Longhitano Yaroslava, Racca Fabrizio, Zanza Christian, Muncinelli Marina, Guagliano Alberto, Peretti Elisa, Minerba Anna Chiara, Mari Marta, Boverio Riccardo, Salio Mario, Chichino Guido, Franceschi Francesco, Piccioni Andrea, Abenavoli Ludovico, Salvini Mauro, Artico Marco
Department of Anesthesiology and Critical Care Medicine, Azienda Ospedaliera SS. Antonio e Biagio e Cesare Arrigo, 15121 Alessandria, Italy.
Department of Anesthesia, Critical Care and Emergency Medicine, Pietro and Michele Ferrero Hospital, 12051 Verduno-Alba, Italy.
Biology (Basel). 2020 Sep 24;9(10):310. doi: 10.3390/biology9100310.

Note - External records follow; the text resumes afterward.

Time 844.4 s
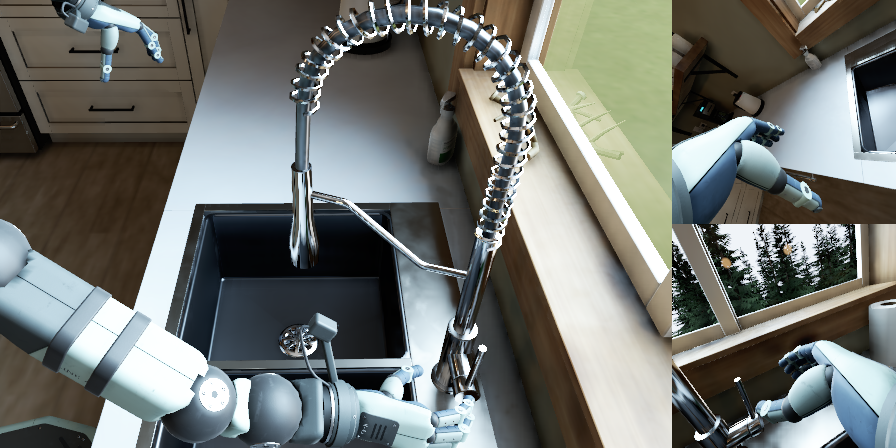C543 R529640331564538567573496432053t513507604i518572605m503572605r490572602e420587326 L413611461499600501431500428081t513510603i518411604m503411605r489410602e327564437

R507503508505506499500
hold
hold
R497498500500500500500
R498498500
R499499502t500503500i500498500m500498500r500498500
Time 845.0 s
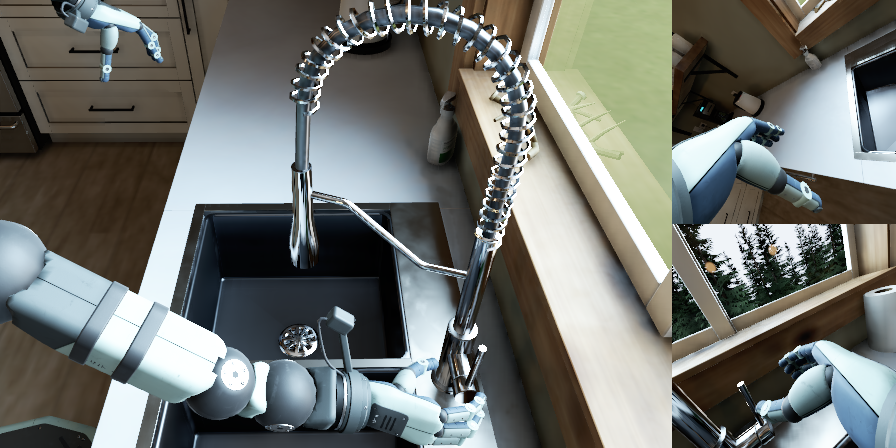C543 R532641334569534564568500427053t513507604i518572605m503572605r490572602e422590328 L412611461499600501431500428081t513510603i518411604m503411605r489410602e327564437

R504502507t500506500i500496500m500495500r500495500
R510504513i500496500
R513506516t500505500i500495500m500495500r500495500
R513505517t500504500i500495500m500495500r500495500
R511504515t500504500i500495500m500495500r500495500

The purpose of this study is to assess thrombotic risk in CoViD-19/pneumonia patients with acute respiratory failure and to compare populations treated with three different antithrombotic prophylaxis protocols. The primary outcome is to analyze the prevalence of thrombotic events in hospitalized patients, while the secondary outcome is to analyze the correlation between different anticoagulation targets with thrombotic events. All patients referred to our hospital for acute respiratory failure due to COVID-19 pneumonia between 18 and 31 May 2020 were included. Seventy-four patients were enrolled (44 men and 30 women, average age 68.6). Diagnosis of venous thromboembolism was made in 21 cases (28.4%) and thrombotic events were associated with positive pressure ventilation support ( = 0.024) and hospitalization in ICU ( < 0.0001). These patients presented higher levels of D-dimer ( < 0.0001) and their hospital length of stay was >16 days longer. Forty-seven out of 74 patients (63.5%) received intermediate or therapeutic dose of anticoagulation, while twenty-seven patients (34.5%) received standard antithrombotic prophylaxis. The analysis showed that an intermediate or therapeutic dose of anticoagulation did not decrease the prevalence of thrombotic events. On the other hand, six patients reported severe hemorrhagic complications. Despite intermediate or therapeutic-dose of anticoagulation, a high number of patients with acute respiratory failure secondary to COVID-19 developed thrombotic complications.
本研究的目的是评估患有急性呼吸衰竭的新冠病毒感染/肺炎患者的血栓形成风险,并比较接受三种不同抗血栓预防方案治疗的人群。主要结局是分析住院患者血栓形成事件的发生率,次要结局是分析不同抗凝目标与血栓形成事件之间的相关性。纳入了2020年5月18日至31日期间因新冠病毒肺炎导致急性呼吸衰竭转诊至我院的所有患者。共纳入74例患者(44例男性和30例女性,平均年龄68.6岁)。21例(28.4%)诊断为静脉血栓栓塞,血栓形成事件与正压通气支持相关(P = 0.024),与入住重症监护病房相关(P < 0.0001)。这些患者的D - 二聚体水平更高(P < 0.0001),住院时间延长超过16天。74例患者中有47例(63.5%)接受了中等剂量或治疗剂量的抗凝治疗,27例患者(34.5%)接受了标准抗血栓预防治疗。分析表明,中等剂量或治疗剂量的抗凝治疗并未降低血栓形成事件的发生率。另一方面,有6例患者报告了严重出血并发症。尽管进行了中等剂量或治疗剂量的抗凝治疗,但大量新冠病毒感染继发急性呼吸衰竭的患者仍发生了血栓形成并发症。